Everything is actually working out very well. We are in a great location, close to the metro and the apartment is pretty nice. There are a few amusing side notes though that makes the place feel like home, albeit a very sketchy home.
Exhibit A: The Lobby
We live in Arlington. The person that designed our lobby must have thought we rode llamas to work and lived in Southeast Asia. There is a table that has wooden elephants as its base. There is some kind of Sanskrit mural right as you walk in.
And let’s not forget the giant vases that flank the main doorway. Frank Lloyd Wright’s Asian cousin must have had a say in raying out the aura and décor of Ribrary Courts.
Exhibit B: The “Workout Room”
It’s never good when the workout room in your building has a sign posted that its maximum occupancy is 6 people.
You can comfortably fit 8 people in a Yukon and this room can only hold 6 people? Copernicus’ retarded cousin must have done the calculations on that.

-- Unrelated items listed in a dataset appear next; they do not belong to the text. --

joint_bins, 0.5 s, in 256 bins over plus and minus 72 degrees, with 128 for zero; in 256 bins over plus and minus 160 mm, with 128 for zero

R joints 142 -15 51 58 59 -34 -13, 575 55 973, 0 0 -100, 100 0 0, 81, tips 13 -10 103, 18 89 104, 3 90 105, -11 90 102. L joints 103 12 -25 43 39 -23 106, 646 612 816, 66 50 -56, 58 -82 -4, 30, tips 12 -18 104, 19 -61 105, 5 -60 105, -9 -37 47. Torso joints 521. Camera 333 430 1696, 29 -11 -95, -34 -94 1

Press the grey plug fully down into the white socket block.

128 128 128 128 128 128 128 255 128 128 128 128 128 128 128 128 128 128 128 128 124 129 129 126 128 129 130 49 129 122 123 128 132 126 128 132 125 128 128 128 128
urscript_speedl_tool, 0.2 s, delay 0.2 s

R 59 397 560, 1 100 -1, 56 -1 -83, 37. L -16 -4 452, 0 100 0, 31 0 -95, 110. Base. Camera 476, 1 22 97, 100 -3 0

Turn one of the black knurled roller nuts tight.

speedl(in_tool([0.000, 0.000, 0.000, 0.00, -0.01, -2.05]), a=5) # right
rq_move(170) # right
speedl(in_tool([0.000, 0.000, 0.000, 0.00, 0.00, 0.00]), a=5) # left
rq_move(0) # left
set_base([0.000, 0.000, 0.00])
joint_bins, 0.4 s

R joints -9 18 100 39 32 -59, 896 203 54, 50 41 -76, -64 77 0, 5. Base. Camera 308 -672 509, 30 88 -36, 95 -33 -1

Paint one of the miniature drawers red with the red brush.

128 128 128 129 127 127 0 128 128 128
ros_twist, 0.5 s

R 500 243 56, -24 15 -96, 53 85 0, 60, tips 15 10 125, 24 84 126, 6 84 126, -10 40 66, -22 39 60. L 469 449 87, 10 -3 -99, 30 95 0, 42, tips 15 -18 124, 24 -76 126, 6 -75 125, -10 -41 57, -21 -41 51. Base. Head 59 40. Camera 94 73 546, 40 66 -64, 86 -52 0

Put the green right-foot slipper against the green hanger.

Exhibit C: The "Mail Room"
Since the hardworking Sri Lankan leasing agent Ceejay only works 9-5, if a package comes to the building, it is simply placed on a communal shelf next to the mailboxes and is basically up for grabs.
This is actually a little concerning because I saw someone’s check order just lying there. Only in Ribrary Courts.
Exhibit D: The Vending Machine
This one is my favorite. My roommate Schling went down to the parking garage to get a soda from the vending machine to mix drinks with. He came back with two Gingerales and 20 nickels. Apparently when he put his dollar in and hit the Canada Dry button, it shot out two bottles of soda and all of his money back. In nickels.